Her own needle was placed forty years ago, at the moment of my conception. I had just begun walking when she first knew my genius. My mind was in a developmental stage akin to a rock rolling down a steep hill, and she was already supplementing my diet with nutrient-rich foods: smoked salmon and handfuls of blueberries, crushed flax. Each morning she gave me a bit of coffee mixed with whole milk. It was all with the idea that she would start the powerful engine early. Breakfast was followed by her special blend of math tutoring and recitation practice, wherein I would recite a poem after each time I had properly summed a fraction. And then our lunch, where she would drink a chilled glass of sugar water and I would lie down and latch easily. Even then I could feel a groove of skin growing in a place under her arm, the fleshy lip hooking over my chest and holding me close. And so the years passed.
I was happy with the life we made, but she decided she wanted to find me a bride. I laughed a little, milk spittling around my mouth, but she didn’t return my laughter. She said there would be a time when we could not enjoy these long afternoons and I would be in the world alone. She said her heart broke to think of me out there, wandering. The milk in my mouth took on the salty tinge of the tears she had absorbed.

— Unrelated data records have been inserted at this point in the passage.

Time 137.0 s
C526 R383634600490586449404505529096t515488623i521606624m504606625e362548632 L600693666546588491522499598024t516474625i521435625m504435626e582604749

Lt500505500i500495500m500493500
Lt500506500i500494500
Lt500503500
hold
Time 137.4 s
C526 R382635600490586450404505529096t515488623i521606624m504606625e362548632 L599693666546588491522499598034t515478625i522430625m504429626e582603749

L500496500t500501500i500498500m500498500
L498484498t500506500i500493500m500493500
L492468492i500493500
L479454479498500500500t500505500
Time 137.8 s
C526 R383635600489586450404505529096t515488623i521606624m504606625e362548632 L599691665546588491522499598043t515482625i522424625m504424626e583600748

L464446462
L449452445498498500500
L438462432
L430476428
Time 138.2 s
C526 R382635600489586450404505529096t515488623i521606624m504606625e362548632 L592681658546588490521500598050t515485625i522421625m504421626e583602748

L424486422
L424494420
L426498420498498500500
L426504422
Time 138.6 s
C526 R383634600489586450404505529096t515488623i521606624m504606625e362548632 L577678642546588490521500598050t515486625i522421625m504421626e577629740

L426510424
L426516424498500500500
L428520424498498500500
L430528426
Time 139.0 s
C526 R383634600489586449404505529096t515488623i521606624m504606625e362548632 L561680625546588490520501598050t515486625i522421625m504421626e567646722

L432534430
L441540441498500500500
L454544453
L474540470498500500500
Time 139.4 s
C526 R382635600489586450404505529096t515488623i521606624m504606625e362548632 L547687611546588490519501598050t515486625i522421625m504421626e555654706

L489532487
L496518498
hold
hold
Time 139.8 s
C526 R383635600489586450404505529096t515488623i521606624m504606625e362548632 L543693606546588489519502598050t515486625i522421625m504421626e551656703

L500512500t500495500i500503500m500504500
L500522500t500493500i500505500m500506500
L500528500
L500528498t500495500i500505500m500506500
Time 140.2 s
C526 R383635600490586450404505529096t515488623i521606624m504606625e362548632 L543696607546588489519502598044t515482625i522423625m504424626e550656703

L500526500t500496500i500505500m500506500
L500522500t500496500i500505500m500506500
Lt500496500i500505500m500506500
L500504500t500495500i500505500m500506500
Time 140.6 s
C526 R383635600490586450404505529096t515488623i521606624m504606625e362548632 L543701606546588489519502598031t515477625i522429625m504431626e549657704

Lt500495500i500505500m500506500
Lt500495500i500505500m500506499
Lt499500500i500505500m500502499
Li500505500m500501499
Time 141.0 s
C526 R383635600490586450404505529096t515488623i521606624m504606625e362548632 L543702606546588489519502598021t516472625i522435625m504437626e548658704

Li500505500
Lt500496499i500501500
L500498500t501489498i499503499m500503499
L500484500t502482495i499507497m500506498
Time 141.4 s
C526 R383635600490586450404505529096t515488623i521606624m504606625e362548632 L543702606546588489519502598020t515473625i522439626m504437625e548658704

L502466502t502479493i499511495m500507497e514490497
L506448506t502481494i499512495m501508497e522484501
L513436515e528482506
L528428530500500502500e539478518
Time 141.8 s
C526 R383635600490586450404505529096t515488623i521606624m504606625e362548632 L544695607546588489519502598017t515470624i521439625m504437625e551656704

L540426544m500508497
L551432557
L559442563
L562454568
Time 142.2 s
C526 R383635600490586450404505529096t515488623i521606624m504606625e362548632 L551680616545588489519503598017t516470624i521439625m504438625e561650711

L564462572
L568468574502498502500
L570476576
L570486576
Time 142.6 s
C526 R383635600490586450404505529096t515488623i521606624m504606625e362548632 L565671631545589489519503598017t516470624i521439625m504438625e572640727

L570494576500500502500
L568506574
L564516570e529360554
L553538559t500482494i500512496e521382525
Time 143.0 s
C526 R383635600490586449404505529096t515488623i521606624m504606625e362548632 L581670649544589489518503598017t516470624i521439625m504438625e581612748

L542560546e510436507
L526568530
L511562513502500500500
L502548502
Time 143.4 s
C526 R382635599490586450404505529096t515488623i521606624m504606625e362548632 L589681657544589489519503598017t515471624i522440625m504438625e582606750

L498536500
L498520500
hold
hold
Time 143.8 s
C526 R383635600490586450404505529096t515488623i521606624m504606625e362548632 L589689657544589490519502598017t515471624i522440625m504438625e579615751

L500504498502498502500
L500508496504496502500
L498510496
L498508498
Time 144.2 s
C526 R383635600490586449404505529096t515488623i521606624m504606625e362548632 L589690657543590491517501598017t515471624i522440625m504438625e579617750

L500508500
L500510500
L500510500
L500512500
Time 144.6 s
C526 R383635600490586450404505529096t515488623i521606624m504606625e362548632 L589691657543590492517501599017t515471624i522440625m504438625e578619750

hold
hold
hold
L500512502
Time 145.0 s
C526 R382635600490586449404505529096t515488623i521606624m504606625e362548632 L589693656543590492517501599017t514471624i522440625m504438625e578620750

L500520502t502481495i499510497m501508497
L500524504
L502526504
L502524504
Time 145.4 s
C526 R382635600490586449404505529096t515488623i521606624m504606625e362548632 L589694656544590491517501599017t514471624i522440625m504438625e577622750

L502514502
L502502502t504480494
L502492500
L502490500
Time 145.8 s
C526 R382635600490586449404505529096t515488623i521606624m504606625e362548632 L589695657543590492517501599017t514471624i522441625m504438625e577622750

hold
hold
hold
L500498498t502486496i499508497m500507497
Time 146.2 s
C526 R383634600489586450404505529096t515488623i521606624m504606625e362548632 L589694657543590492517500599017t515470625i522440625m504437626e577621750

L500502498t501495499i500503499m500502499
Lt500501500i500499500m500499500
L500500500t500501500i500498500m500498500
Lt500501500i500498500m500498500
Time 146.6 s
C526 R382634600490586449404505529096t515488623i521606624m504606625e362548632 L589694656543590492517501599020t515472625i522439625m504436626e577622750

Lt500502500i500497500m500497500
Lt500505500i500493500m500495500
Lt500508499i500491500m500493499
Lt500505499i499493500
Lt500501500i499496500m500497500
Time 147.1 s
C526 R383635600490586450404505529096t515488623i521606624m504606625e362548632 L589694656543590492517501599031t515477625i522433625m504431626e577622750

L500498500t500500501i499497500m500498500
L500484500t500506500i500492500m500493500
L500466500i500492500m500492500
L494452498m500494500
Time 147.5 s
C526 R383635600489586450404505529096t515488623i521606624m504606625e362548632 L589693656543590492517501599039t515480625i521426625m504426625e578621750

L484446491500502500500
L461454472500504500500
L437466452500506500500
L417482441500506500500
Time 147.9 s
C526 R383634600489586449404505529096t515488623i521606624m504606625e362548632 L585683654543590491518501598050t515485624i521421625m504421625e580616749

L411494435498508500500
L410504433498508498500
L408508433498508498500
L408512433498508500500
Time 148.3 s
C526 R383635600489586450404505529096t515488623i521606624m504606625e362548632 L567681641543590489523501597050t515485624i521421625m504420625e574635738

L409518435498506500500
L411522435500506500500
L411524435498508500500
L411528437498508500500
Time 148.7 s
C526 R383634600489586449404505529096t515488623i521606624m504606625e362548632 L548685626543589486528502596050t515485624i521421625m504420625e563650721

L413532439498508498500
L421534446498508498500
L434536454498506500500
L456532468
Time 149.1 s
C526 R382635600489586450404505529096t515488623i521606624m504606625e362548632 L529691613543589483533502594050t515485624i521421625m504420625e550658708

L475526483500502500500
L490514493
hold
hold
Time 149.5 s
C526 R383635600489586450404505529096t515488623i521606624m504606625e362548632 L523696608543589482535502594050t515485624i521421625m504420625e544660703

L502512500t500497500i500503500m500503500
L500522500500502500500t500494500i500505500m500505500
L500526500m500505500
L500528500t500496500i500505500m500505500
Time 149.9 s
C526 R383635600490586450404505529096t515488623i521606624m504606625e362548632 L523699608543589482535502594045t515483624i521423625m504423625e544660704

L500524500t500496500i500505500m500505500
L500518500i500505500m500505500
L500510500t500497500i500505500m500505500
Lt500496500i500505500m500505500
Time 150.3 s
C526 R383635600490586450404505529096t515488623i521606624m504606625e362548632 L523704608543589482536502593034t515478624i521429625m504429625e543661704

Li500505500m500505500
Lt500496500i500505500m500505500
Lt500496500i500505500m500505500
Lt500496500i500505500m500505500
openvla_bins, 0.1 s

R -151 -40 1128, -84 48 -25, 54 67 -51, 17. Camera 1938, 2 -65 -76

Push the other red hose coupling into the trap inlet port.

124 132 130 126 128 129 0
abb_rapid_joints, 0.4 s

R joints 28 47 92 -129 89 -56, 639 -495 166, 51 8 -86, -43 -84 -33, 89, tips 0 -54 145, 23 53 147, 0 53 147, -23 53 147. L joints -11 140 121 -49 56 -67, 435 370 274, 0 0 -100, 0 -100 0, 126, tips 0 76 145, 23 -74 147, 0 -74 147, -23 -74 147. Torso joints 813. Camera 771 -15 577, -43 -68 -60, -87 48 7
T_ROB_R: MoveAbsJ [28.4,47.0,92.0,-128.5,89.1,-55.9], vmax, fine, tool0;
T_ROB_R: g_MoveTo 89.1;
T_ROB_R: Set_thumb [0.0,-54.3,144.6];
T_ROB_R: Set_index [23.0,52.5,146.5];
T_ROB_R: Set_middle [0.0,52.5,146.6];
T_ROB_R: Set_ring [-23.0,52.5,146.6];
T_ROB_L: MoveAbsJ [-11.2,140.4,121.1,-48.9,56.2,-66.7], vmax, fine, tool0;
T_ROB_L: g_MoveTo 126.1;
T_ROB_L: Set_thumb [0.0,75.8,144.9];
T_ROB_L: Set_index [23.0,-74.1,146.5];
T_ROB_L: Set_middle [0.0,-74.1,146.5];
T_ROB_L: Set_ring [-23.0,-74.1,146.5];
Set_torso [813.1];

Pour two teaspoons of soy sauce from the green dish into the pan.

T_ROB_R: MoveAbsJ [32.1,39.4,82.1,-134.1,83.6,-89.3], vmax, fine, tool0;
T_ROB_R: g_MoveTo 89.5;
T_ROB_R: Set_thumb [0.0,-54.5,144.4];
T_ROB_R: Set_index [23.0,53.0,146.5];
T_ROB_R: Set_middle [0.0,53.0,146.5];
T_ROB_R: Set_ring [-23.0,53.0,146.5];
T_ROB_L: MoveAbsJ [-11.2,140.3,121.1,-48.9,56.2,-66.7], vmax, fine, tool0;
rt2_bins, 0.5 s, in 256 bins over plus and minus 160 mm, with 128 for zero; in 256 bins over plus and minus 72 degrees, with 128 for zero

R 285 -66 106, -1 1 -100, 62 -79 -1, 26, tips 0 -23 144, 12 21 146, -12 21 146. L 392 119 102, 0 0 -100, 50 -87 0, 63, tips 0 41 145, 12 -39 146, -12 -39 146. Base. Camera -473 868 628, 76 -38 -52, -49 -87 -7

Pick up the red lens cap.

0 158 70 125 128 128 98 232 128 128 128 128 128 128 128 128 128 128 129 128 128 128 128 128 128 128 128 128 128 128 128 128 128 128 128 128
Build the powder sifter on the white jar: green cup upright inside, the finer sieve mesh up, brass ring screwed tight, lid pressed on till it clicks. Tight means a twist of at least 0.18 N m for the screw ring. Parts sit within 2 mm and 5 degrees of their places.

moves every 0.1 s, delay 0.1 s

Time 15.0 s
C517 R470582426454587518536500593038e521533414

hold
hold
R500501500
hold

I said Think of the myth of the pair becoming a tree, of an old couple looking out the same window while they share a silent song. We have each other.
But not for long, she said.
And so we auditioned prospective girlfriends. They sat on my mother’s couch, either too fat or too thin, too pretty or too grotesque. One was focused on the trajectory of her career, while another was practically bovine in her interest in children. A girl played with her hands in her lap, claiming her girlfriends talked her into the whole thing. It was a disaster.
Mother had been making notes in a book, but had taken to facing the wall during the interviews and at the latest girl stopped responding entirely. I told them all to clear out when I saw that she had begun to shudder. I stumbled to her feet, pushing my face into her lap, kneading her stomach and breast like a cat.
She clutched the arms of her chair, quaking so violently it seemed as if a spirit was leaving or entering her. These fucking women, she said. I reached for my divot, blindly trying to soothe her. She pushed me away but I pressed on, wrenching free the buttons of her blouse and drawing her breast roughly into my mouth. She screamed at the pressure of my teeth but quickly calmed and fell asleep in my arms. I held her, dipping my head to reach.